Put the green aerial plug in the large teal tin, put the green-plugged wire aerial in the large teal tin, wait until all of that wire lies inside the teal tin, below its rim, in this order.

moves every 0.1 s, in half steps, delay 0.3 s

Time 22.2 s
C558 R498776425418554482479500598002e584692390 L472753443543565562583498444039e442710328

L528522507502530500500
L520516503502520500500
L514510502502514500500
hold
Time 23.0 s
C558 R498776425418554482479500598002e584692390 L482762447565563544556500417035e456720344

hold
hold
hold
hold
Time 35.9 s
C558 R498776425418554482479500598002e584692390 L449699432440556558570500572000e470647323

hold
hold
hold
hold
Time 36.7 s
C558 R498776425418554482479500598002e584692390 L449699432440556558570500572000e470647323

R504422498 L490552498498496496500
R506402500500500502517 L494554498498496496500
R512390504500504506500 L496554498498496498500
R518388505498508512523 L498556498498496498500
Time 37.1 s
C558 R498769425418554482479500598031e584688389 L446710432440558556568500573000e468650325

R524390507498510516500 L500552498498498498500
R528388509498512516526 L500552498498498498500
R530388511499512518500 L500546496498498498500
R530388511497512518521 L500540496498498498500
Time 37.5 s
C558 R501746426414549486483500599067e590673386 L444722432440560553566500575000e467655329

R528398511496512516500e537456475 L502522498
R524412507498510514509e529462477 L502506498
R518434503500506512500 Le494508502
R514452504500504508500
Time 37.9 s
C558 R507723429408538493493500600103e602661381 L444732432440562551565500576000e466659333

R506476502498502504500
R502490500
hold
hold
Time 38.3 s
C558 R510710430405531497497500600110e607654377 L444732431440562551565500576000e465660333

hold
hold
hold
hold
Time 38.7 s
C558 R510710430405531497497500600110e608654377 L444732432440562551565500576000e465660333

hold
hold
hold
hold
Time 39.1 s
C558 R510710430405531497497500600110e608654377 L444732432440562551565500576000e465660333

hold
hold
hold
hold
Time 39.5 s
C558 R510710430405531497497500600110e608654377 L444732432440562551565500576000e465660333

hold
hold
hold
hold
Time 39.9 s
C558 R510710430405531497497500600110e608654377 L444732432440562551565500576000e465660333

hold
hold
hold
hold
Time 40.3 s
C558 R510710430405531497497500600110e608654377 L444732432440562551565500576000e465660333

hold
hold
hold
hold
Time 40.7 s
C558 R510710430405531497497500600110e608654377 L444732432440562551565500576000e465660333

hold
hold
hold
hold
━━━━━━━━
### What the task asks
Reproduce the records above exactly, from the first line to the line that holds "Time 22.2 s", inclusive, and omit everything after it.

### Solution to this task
Put the green aerial plug in the large teal tin, put the green-plugged wire aerial in the large teal tin, wait until all of that wire lies inside the teal tin, below its rim, in this order.

moves every 0.1 s, in half steps, delay 0.3 s

Time 22.2 s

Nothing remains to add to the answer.